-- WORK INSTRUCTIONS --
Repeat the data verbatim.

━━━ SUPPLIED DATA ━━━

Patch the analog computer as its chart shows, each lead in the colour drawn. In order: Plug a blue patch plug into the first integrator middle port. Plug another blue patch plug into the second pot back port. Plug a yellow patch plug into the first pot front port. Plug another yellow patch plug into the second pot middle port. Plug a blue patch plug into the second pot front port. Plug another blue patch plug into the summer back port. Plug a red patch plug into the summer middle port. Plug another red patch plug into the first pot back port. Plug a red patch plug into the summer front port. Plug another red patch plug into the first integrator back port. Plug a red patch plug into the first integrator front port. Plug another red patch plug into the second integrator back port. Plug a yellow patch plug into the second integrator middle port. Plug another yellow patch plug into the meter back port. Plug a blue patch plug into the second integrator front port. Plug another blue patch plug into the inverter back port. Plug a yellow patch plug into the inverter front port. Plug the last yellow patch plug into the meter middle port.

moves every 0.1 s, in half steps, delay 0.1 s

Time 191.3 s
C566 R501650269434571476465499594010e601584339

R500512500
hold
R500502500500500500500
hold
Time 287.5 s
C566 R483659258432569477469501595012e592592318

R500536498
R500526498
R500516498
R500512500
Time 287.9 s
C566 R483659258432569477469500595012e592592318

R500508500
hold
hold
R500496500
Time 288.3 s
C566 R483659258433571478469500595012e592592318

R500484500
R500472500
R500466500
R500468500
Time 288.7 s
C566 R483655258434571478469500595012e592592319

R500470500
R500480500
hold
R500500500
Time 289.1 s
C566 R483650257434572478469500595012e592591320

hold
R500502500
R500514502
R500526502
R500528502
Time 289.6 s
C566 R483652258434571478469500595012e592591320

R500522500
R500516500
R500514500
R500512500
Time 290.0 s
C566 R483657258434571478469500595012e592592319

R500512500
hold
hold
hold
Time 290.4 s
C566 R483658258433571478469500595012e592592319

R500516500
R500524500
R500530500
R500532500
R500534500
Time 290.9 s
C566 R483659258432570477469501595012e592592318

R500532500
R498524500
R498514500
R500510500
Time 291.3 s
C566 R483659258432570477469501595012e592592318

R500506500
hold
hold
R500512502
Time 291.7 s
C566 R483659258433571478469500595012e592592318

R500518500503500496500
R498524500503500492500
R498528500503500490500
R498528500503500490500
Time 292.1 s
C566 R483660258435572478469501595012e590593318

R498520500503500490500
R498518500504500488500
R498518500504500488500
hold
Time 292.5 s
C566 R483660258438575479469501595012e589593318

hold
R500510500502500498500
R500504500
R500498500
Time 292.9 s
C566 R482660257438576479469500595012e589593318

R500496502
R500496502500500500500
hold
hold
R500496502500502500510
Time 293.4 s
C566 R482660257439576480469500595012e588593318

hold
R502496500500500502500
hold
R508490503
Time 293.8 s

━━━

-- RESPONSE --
Patch the analog computer as its chart shows, each lead in the colour drawn. In order: Plug a blue patch plug into the first integrator middle port. Plug another blue patch plug into the second pot back port. Plug a yellow patch plug into the first pot front port. Plug another yellow patch plug into the second pot middle port. Plug a blue patch plug into the second pot front port. Plug another blue patch plug into the summer back port. Plug a red patch plug into the summer middle port. Plug another red patch plug into the first pot back port. Plug a red patch plug into the summer front port. Plug another red patch plug into the first integrator back port. Plug a red patch plug into the first integrator front port. Plug another red patch plug into the second integrator back port. Plug a yellow patch plug into the second integrator middle port. Plug another yellow patch plug into the meter back port. Plug a blue patch plug into the second integrator front port. Plug another blue patch plug into the inverter back port. Plug a yellow patch plug into the inverter front port. Plug the last yellow patch plug into the meter middle port.

moves every 0.1 s, in half steps, delay 0.1 s

Time 191.3 s
C566 R501650269434571476465499594010e601584339

R500512500
hold
R500502500500500500500
hold
Time 287.5 s
C566 R483659258432569477469501595012e592592318

R500536498
R500526498
R500516498
R500512500
Time 287.9 s
C566 R483659258432569477469500595012e592592318

R500508500
hold
hold
R500496500
Time 288.3 s
C566 R483659258433571478469500595012e592592318

R500484500
R500472500
R500466500
R500468500
Time 288.7 s
C566 R483655258434571478469500595012e592592319

R500470500
R500480500
hold
R500500500
Time 289.1 s
C566 R483650257434572478469500595012e592591320

hold
R500502500
R500514502
R500526502
R500528502
Time 289.6 s
C566 R483652258434571478469500595012e592591320

R500522500
R500516500
R500514500
R500512500
Time 290.0 s
C566 R483657258434571478469500595012e592592319

R500512500
hold
hold
hold
Time 290.4 s
C566 R483658258433571478469500595012e592592319

R500516500
R500524500
R500530500
R500532500
R500534500
Time 290.9 s
C566 R483659258432570477469501595012e592592318

R500532500
R498524500
R498514500
R500510500
Time 291.3 s
C566 R483659258432570477469501595012e592592318

R500506500
hold
hold
R500512502
Time 291.7 s
C566 R483659258433571478469500595012e592592318

R500518500503500496500
R498524500503500492500
R498528500503500490500
R498528500503500490500
Time 292.1 s
C566 R483660258435572478469501595012e590593318

R498520500503500490500
R498518500504500488500
R498518500504500488500
hold
Time 292.5 s
C566 R483660258438575479469501595012e589593318

hold
R500510500502500498500
R500504500
R500498500
Time 292.9 s
C566 R482660257438576479469500595012e589593318

R500496502
R500496502500500500500
hold
hold
R500496502500502500510
Time 293.4 s
C566 R482660257439576480469500595012e588593318

hold
R502496500500500502500
hold
R508490503
Time 293.8 s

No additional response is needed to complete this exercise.